Dan's Metablog
Writing about blogging, identity, and narrative


Thesis Proposal (first edition)   Monday, January 30   2:04 AM

Here's the proposal I presented to the class a few weeks ago. I'm currently working on a revised draft, but since I've only had an advisor since Wednesday there's not much to add.

Narrative and rhetorical success on the "lifelog"

There is little — short of the label itself — connecting the millions of weblogs. Walker's short definition of the blog as "a frequently updated website consisting of dated entries arranged in reverse chronological order so the most recent post appears first" describes most (successful) instances of the weblog, but as with most definitions of "blog," it's clear that several genres have been grouped together under the same term. In response, theorists have attempted to classified blogs into categories, starting from a basic (and as many concede, problematic) diary-focused vs. link-focused distinction and working their way toward more complicated taxonomies. Every blogosphere survey invariably discovers that diary weblogs are by far the most common form of weblog, and yet, with few exceptions, the study of these weblogs has remained at the statistical level.

In contrast to this statistical approach, Miller and Shepherd call for a rhetorical approach, one "more interested in expectations, motivations, and terms of success" within a genre. While such an approach is common, perhaps even dominant among blog theorists, they usually focus on a few novel blogs or some abstracted "ideal" blog — emphasizing obvious elements, such as hypertext links, to separate blogs from ancestors like the diary or the epistolary novel. This mode of analysis is useful, but generalizing about blogs is risky given the many genres available, and authors are sometimes tempted to create normative definitions which exclude many websites generally considered blogs, as when Walker refuses the term to weblogs without links. In most cases, weblogs are too different to analyze as a group without implicitly privileging a certain genre.

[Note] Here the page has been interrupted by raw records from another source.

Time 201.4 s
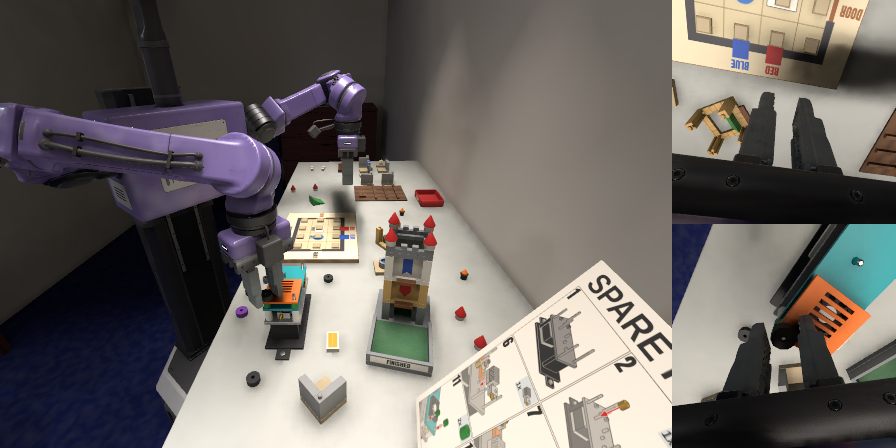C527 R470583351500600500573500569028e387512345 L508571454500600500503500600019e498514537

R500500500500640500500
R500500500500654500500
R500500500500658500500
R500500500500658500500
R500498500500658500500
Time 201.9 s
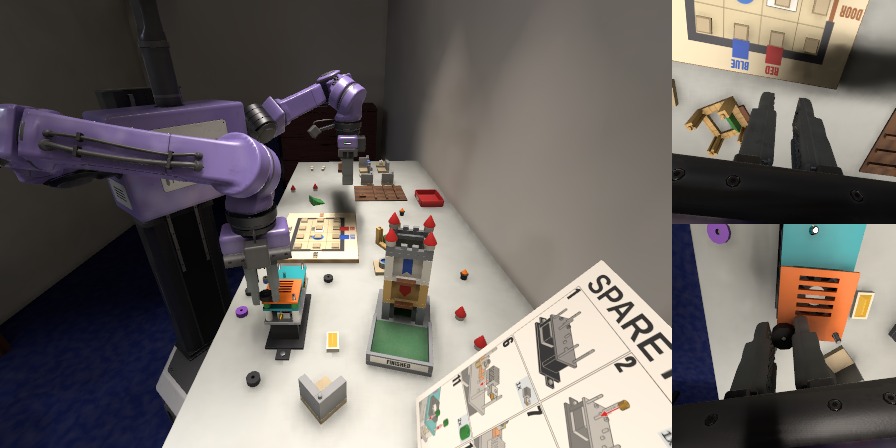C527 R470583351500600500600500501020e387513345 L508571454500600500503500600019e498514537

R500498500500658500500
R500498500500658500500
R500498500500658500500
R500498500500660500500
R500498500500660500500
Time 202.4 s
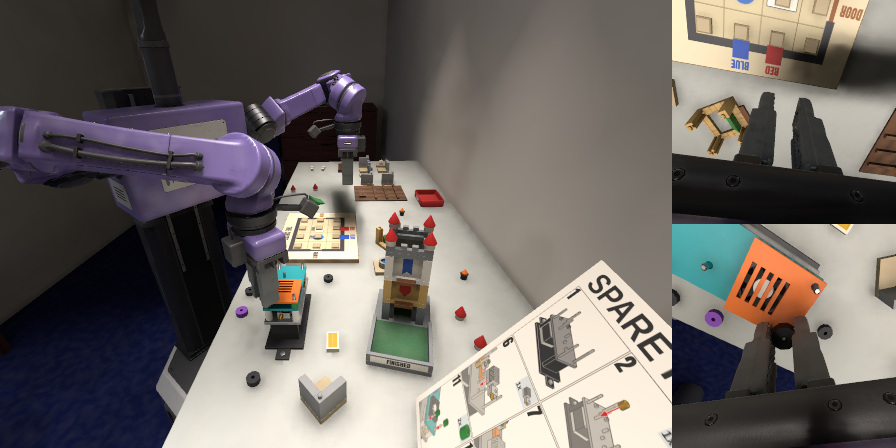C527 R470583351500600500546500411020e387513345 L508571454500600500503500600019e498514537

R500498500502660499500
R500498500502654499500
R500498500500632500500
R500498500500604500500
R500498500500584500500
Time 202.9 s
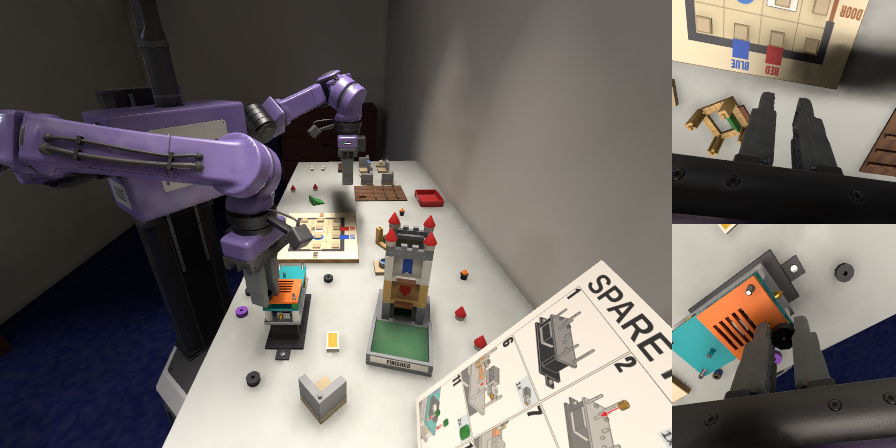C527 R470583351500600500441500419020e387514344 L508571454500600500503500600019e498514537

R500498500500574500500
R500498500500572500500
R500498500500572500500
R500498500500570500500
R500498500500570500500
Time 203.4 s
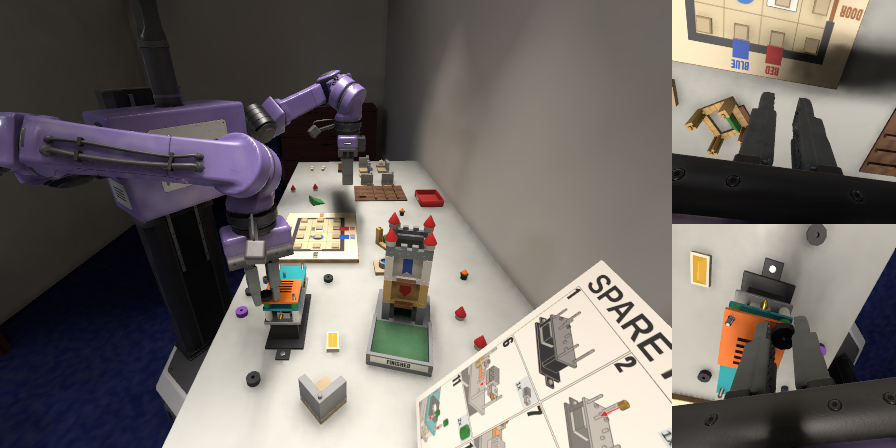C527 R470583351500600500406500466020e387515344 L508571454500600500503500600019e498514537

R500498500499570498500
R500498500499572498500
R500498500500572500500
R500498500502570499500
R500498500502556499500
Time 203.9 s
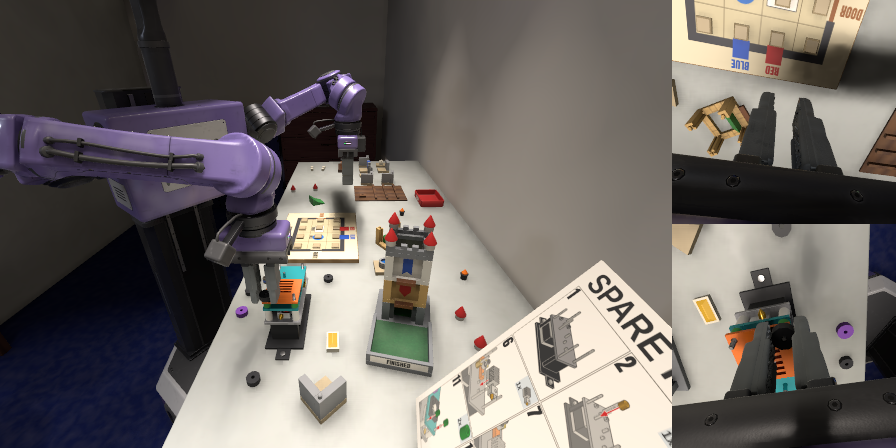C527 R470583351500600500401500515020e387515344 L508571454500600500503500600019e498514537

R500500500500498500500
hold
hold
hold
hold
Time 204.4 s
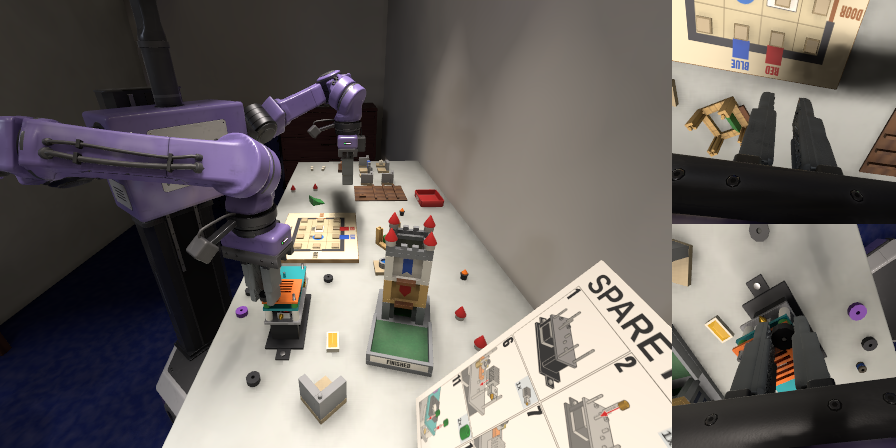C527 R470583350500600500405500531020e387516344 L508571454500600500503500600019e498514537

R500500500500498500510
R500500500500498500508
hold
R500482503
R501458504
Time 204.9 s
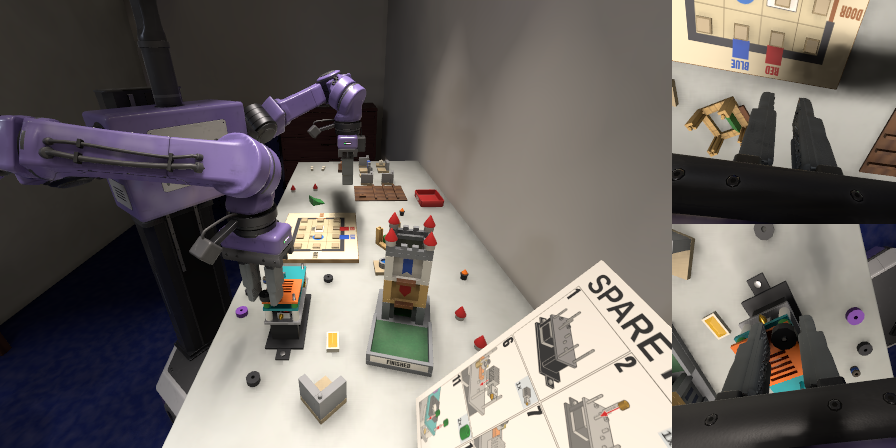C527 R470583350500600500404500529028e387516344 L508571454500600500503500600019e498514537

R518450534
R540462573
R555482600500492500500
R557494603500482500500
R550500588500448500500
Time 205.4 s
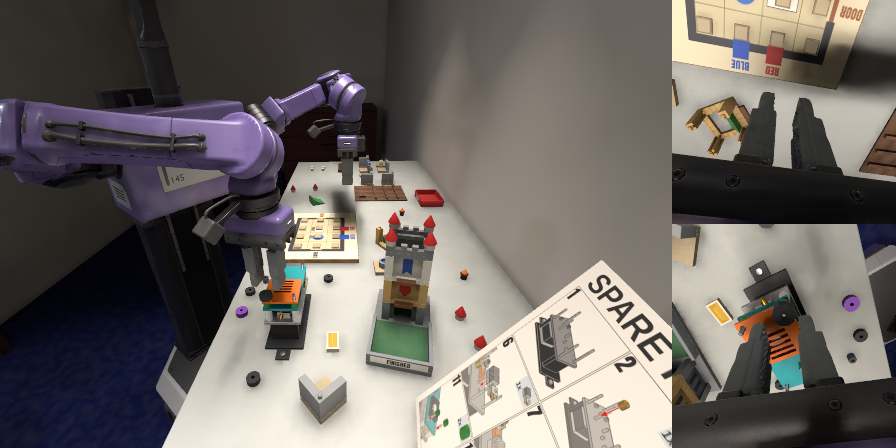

As noted above, diary weblogs have yet to be subjected to a genre-specific rhetorical analysis. Unlike the link-based blogs so often studied, these "lifelogs" succeed within their genre largely on the basis of their post content — it should come as no surprise that the finalists for the "best writing of a weblog" Weblog Awards category come exclusively from this genre. It's these blogs which I propose to study, in the hope of determining what marks them as especially successful instances of the diary-weblog genre. With an eye toward Weez's definition of the blog as "first-person narrative in real time," I'll pay special attention to the way all of these bloggers position themselves as compelling subjects. Ultimately, I plan to find out how much rhetorical unity there is among the best-written weblogs in the hope of understanding not only them, but also the genre they purportedly represent.